Finn: That’s absolutely correct. And I can tell you that, from the perspective of a CIO at a large integrated delivery network. We tended to see those silos around who was responsible for what. We’re starting to see GRC—governance risk and compliance—migrate into the private sector from the government sector. And we’ll add governance to next year’s report, because governance is key within the NIST framework, but they don’t have specific scoring yet. But when you started to look at integrated GRC, you see that the risks are about the data, including around availability. And that might not even be an IT issue; maybe the electricity is out.
And it also becomes an issue of confidentiality. Maybe someone printed out face sheets and they’re sitting around the office. So it’s a data issue. Data permeates everything, and if you’re not going to address this at that level, you’re going to miss those risks. One of the things I “loved” in this report was the fact that most organizations have seen an 11-percent increase in printed paper since EHR implementation. And we’ve neglected the fact that we’ve implemented EHRs, but we’re still printing things out. So you have to look at things holistically. I just did a report to a group where they had not integrated their physical and IT security. IT had done a good job, but there were physical risks.
What would your advice be to CIOs, CISOs, and all other healthcare IT leaders?

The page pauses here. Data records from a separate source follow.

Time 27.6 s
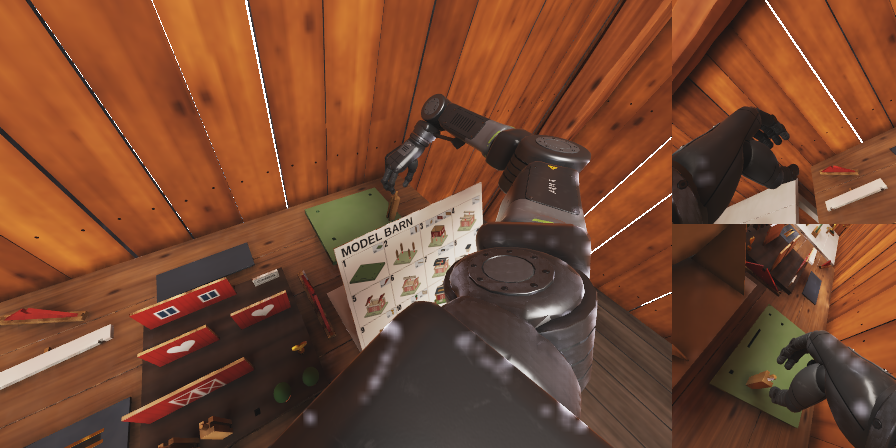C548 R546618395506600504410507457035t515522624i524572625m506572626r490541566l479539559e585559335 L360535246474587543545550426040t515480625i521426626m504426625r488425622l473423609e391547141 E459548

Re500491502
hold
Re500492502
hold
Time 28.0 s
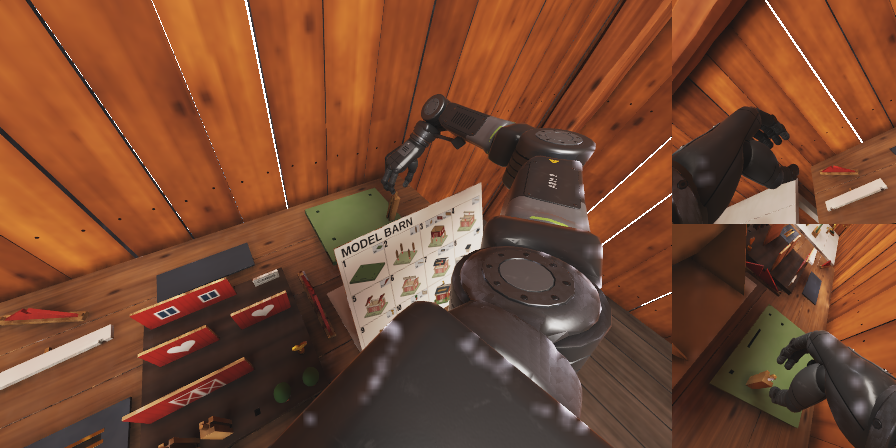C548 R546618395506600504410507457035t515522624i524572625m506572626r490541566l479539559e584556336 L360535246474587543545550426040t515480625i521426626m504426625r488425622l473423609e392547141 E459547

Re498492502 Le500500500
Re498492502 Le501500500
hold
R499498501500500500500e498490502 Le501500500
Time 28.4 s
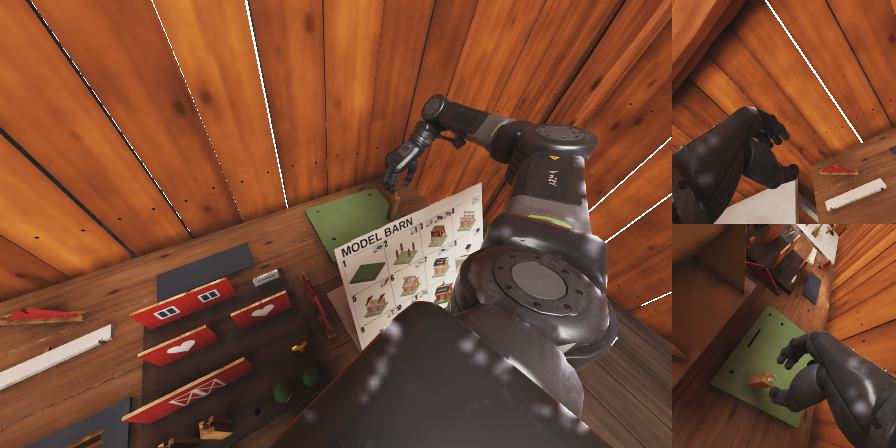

Finn: I’ve been saying it for many years: the issue is that CIOs and CISOs have got to stop talking technology with the non-IT people. The non-IT people don’t really care about the technology; they just expect it to be there, and for it to work. We have to talk business issues with the business people. If someone got surgery on the wrong side, then we’re in trouble. But if the wrong-site surgery took place because someone went in and maliciously altered the data in the EHR [electronic health record], then that’s an issue. We have to focus on the patients. We don’t leave patients sitting in parking lots, yet we’ll leave data sitting out in public view; and we don’t send patients to the wrong clinic. We’ve got to take that same level of care with the data. And part of that is telling the story from a business perspective, not from an IT perspective.